La prima settimana dell’invasione di terra della Striscia di Gaza da parte dell’esercito israeliano ha già dimostrato che le operazioni militari rischiano di essere molto più dure e pericolose di quanto siano state in tutte le guerre precedenti nell’area. La ragione principale è che Hamas, rispetto all’ultima invasione nel 2014, è più preparata e soprattutto molto meglio armata. Con un numero di militari israeliani uccisi più che doppio rispetto alla guerra precedente, e questo -rileva il Wall Street Juornal-, quando l’esercito non ha ancora affrontato la vera battaglia urbana.
Nel 2014, in poche settimane Israele entrò in profondità nella Striscia di Gaza, distrusse buona parte del sistema di tunnel di Hamas e due terzi dei razzi a disposizione del gruppo. Ma ora le cose sono cambiate. Armi più temibili e tattiche di guerriglia più sofisticate. Tra le altre cose, Hamas ha già usato due tipi di droni: sia quelli kamikaze, sia droni capaci di trasportare cariche esplosive che vengono sganciate su un obiettivo. Poi i missili anticarro portatili che sulla spalla di un solo uomo possono colpire corazzati a carri armati, come accaduto in Ucraina contro l’esercito russo.
Ma, anche se Hamas ha armi e tattiche migliori di un tempo, l’esercito israeliano rimane eccezionalmente più avanzato e meglio armato, sottolinea il Post. Ha il controllo dello spazio aereo, cosa che gli ha permesso in un mese di colpire ben 11 mila obiettivi -dicono militari-, ed è probabilmente uno degli eserciti più preparati al mondo nelle operazioni contro la guerriglia urbana. Per questo la maggior parte degli esperti non mette in dubbio l’estrema superiorità dell’esercito israeliano, ma sostiene che la guerra contro Hamas rischia di essere sanguinosa e probabilmente di lunga durata.
Secondo il ministero della Salute della Striscia di Gaza, sono stati uccisi finora più di 9.000 palestinesi: sono in gran parte civili, anche se Hamas non distingue nell’elenco dei morti tra civili e miliziani.

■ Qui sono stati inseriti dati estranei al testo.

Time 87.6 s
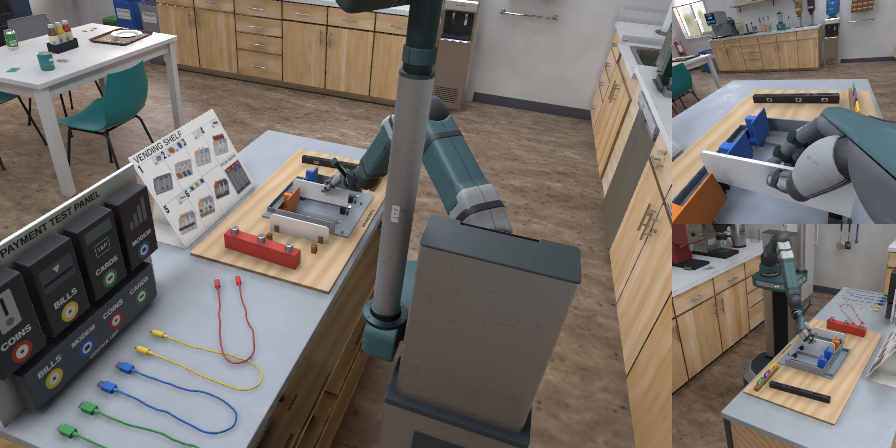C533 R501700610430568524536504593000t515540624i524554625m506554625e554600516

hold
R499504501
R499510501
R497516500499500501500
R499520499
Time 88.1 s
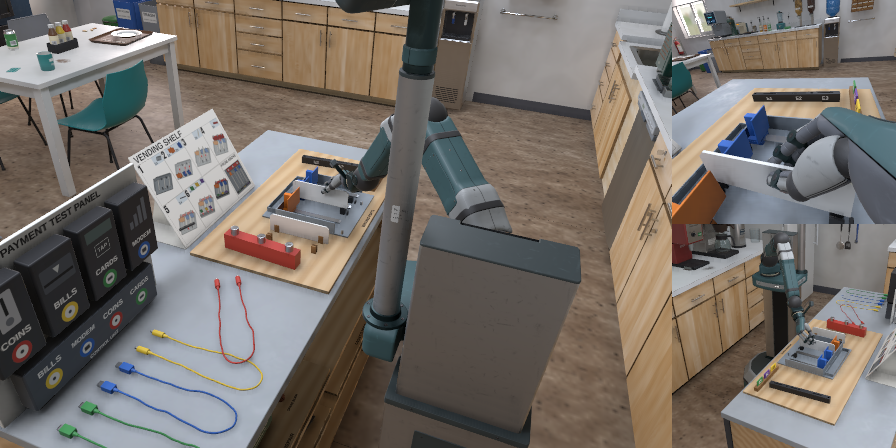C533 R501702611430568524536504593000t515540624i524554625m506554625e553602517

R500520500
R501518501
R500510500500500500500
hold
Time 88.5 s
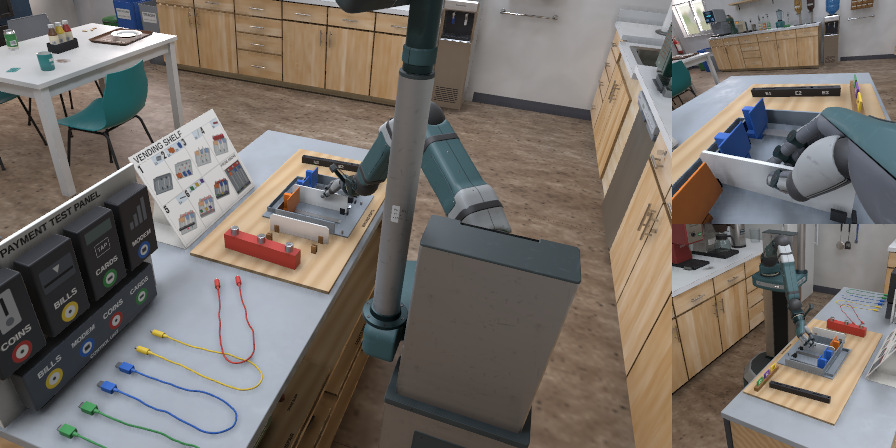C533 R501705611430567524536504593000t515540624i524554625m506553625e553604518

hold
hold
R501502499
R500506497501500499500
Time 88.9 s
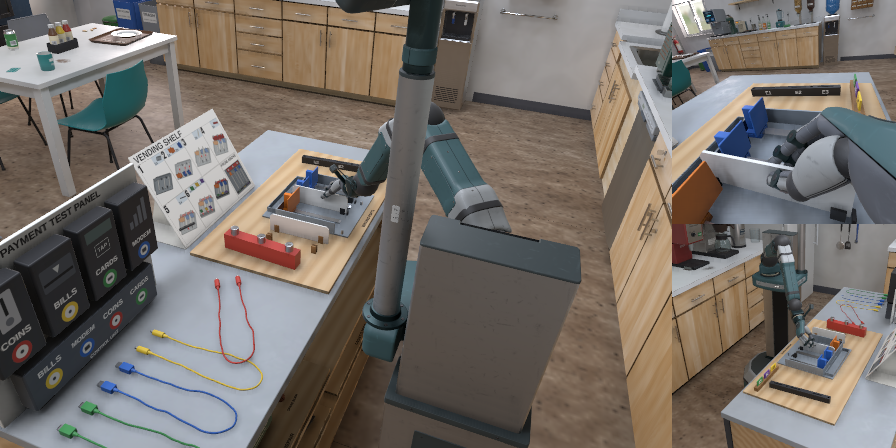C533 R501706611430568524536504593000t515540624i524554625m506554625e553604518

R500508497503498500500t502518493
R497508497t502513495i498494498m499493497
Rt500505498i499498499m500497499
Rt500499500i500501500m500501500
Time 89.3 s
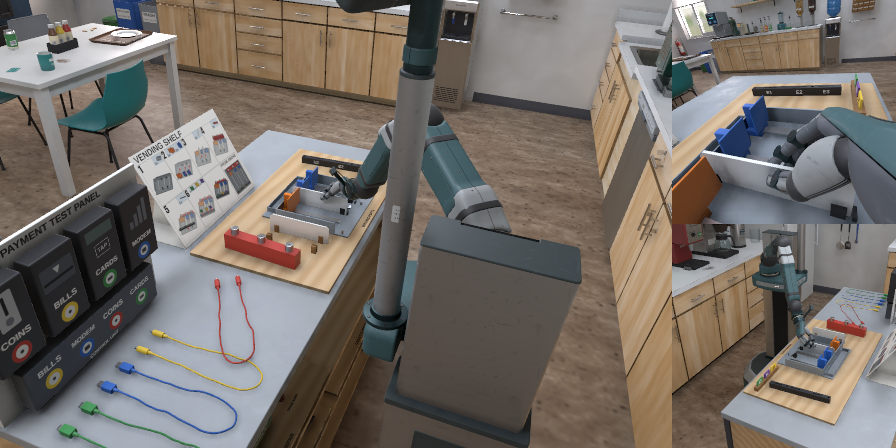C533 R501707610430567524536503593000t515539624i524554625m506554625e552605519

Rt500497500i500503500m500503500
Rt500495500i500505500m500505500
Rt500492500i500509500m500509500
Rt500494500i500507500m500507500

Come potrà evolvere l’offensiva di terra dell’esercizio israeliano a Gaza. Sei gli scenari possibili proposti su Avvenire da Francesco Palmas.
Due alternative, entrambe rischiosissime: assedio o assalto. Assediare il quadrilatero urbano di Gaza City, Beit Lahia, Beit Anoun e Jaballia o combatterci casa per casa. Una guerra d’assedio impone tempi lunghi che Israele non ha. Il sistema economico nazionale sull’orlo del crack con la mobilitazione dei riservisti, mentre monta la pressione internazionale. «Ecco perché si prospetta una guerra nelle città», avverte Palmas.
Israele come i russi a Grozny in Cecenia o iracheni e americani a Mosul. Città ridotte in macerie con i bombardamenti, e poi combattimento urbano. «Durante l’operazione ‘Margine di protezione’ (2014) l’esercito israeliano entrò brevemente a Gaza City e vi perse molti uomini, perché il terreno favorisce i difensori».
Gli americani sembrano convinti che la battaglia di Gaza City assomiglierà a quella di Falluja (2004): uno scontro, in Iraq, «fra sciami di insorti e falangi di marine». Ma Gaza City è più angusta, problematica per i blindati pesanti, e un paradiso per cecchini e imboscate.
Ancora Falluja, dicembre 2004. «L’esercito Usa ha dovuto usare metodi draconiani per aver ragione di un quadrato di 5 chilometri per 5, tenuto da pochi insorti, senza armi moderne, ma abilissimi nel piegare a proprio vantaggio lo spazio urbano». Fallita la strategia di manovra folgorante.
Come a Falluja, a Gaza City i difensori resisteranno accanitamente. «Il successo di Israele dipenderà dalla resistenza alle perdite contro un nemico bravissimo a guerreggiare in 3 dimensioni: sotterranea, di superficie e sopraelevata». E serviranno commandos, genieri, carri e mortai appoggiati da droni, jet ed elicotteri. Verso un’autentica ecatombe.
Ipotesi evacuazione Gaza. Hamas, Jihad Islamica e sigle minori con un salvacondotto verso paesi che già ospitano milizie ostili a Israele, come Iran e Siria. Un’operazione simile a quella effettuata con l’Olp di Arafat (1982). All’epoca, il leader e i miliziani ripararono a Tunisi, transitando da Beirut con la mediazione statunitense. Ma oggi appare l’ipotesi più improbabile.
Mentre le bombe continuano ad arare Gaza, cimitero diffuso con le fosse comuni già predisposte tra le macerie.